Grant Award Details
- File an allowable IND on a combination pancreatic progenitor cell/device therapy for a first-in–human (FIH) study in type 1 diabetics
Grant Application Details
- Cell Therapy for Diabetes
Diabetes exacts a tremendous toll on patients, their families, and society in general. Autoimmune Type 1 diabetes, often called juvenile-onset diabetes, is caused by a person’s own immune system mistakenly destroying their insulin-producing cells in the pancreas, known as beta cells. When those beta cells are lost, the ability to produce insulin in response to food intake is lost, and blood sugar can increase to toxic levels. Although not due to autoimmunity, Type 2 diabetics often lose their ability to produce insulin as well. While pharmaceutical insulin is commonly used to control both types of diabetes, it does not sufficiently replace beta cells, and the adverse short- and long-term effects of diabetes remain, including dangerous episodes of low blood sugar, nerve damage, blindness, kidney damage, foot ulcers leading to amputations, and cardiovascular disease. Ideally, one would like to replace lost beta cells, and attempts to do so have included the use of pancreatic transplants, beta cell (islet) transplants, and transplants of animal cells or tissues. Unfortunately, those approaches are hindered by 1) the limited amount of donor tissue available, and 2) issues regarding immunological complications between donors and recipients. To solve the first problem, the Diabetes Disease Team applying for this CIRM award has developed methods to make replacement beta cells from human embryonic stem cells (hESC), which can be reliably grown in large-scale batches. The hESC-derived beta cells have been shown to cure experimental diabetes in mice and rats. Regarding the issue of donor-recipient compatibility, the Team has had initial success with several strategies, including administering the cells inside a simple device, implantable under the skin, as well as next-generation pharmaceuticals that enable transplantation between unmatched individuals without major side effects.
With the critical proof-of-concept milestones behind us, the Team now needs to perform all of the manufacturing and laboratory testing required to assure reliable production of a safe and effective product, thereby generating the data needed to seek FDA approval to test the product in humans. The project engages over 30 scientists and physicians, as well as numerous associates and technicians, whose expertise covers all of the critical areas from process development and manufacturing to clinical testing of novel biomedical products. The proposal includes active project management, and regulatory and ethical oversight. The Team has well defined time lines and milestones to advance the candidate product to an FDA submission. If successful, testing in diabetic patients could begin as early as 3 years from the project initiation.

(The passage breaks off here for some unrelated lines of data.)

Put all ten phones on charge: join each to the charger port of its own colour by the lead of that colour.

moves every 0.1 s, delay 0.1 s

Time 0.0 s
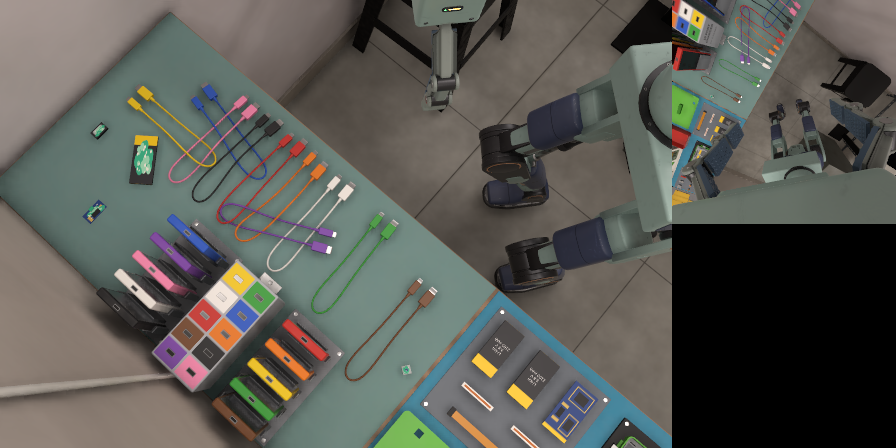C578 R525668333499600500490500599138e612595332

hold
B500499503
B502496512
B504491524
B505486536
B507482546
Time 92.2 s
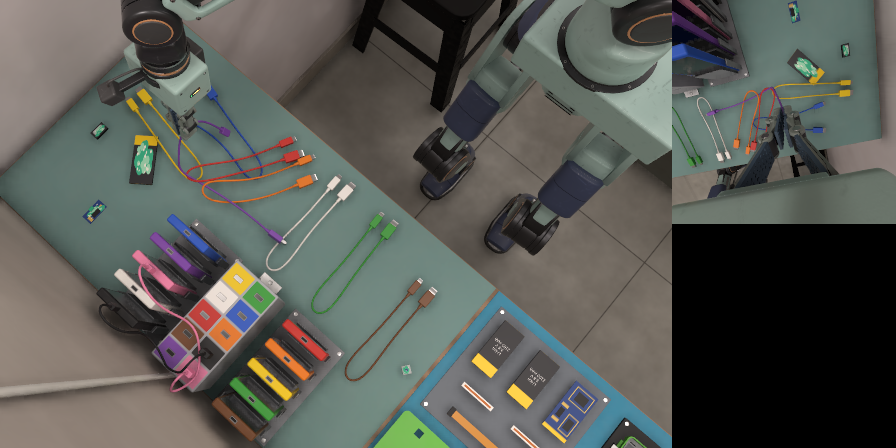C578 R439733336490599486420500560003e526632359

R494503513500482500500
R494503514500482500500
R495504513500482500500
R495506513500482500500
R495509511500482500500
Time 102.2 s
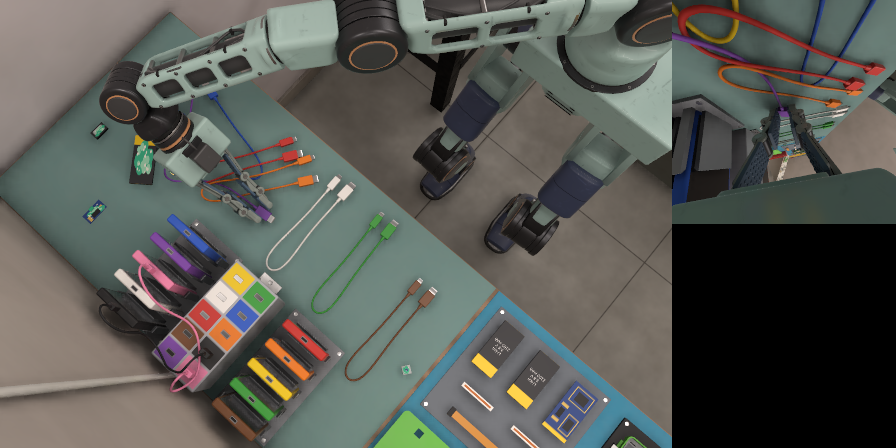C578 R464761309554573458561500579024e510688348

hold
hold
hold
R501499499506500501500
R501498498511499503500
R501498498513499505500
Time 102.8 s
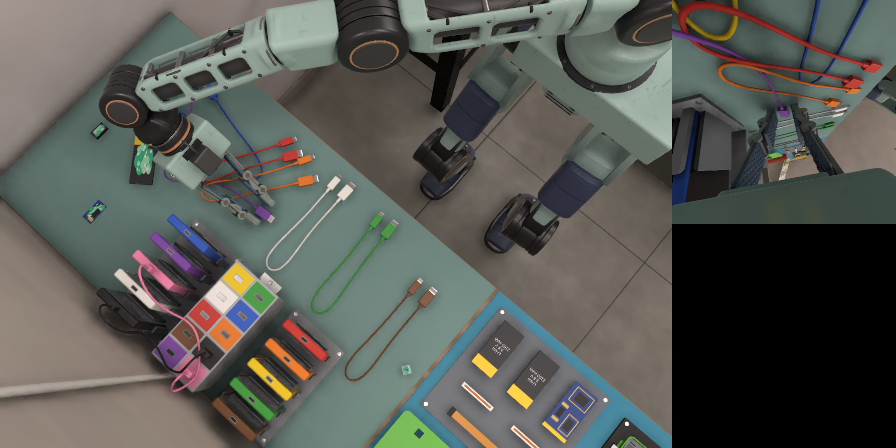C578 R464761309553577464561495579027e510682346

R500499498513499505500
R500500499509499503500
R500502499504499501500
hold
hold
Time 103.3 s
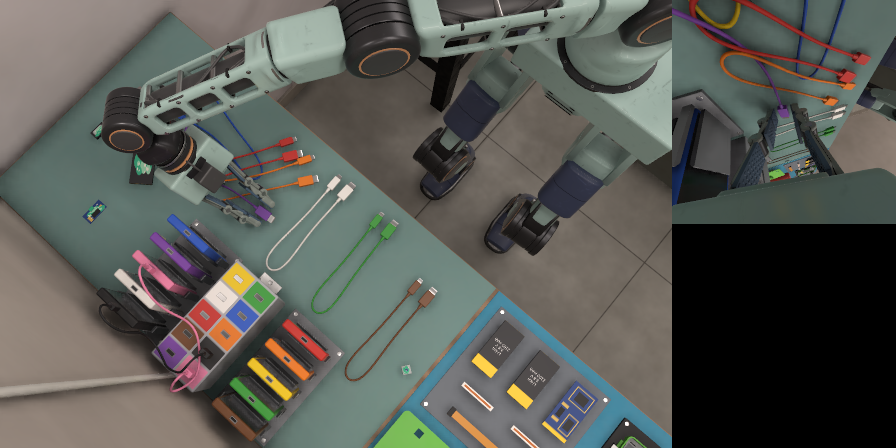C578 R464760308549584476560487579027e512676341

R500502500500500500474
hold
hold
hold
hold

Diabetes mellitus currently afflicts more than 250 million people worldwide, with projections of 380 million by the year 2030 (source: International Diabetes Federation). In 2007, there were an estimated 2.7 million Californians with diabetes (source: California Diabetes Program, California Department of Public Health). Further, the disease disproportionately affects certain minority groups and the elderly. Despite the use of insulin and advances in its delivery, the human cost of diabetes is underscored by the financial costs to society: tens of billions of dollars each year in California alone. The primary cause of Type 1 diabetes, and contributing significantly to Type 2 diabetes as well, is the loss of insulin-producing pancreatic beta cells. The proposed Disease Team will develop a beta cell replacement therapy for diabetes. If successful, the therapy will go beyond insulin function, and will perform the full array of normal beta cell functions, including responding in a more physiological manner than manual or mechanized insulin administration. Because they will be more physiological, the replacement cells should also reduce the long-term effects of diabetes. Moreover, the cell therapy will alleviate patients of the constant monitoring of blood glucose and painful insulin injections. For these reasons, it is possible that the product could transform the diabetes treatment landscape and replace pharmaceutical insulin in the market. This product will be available in California first, through clinical trials, and if approved by the FDA for commercial production, could eventually help hundreds of thousands of diabetic Californians. The product will substantially increase quality of life for diabetics and significantly reduce the health care burden in the state. The Team will employ various Californian physicians and scientists, and success of the Team will generate positive recognition for the state. Lastly, once commercially marketed, the product will yield additional jobs in manufacturing, sales, and related industries, and generate revenue for California. Given the market need and the clear feasibility, the product could become the most significant stem cell-based medical treatment of the coming decade, and that would be a great achievement for California, its taxpayers, and CIRM.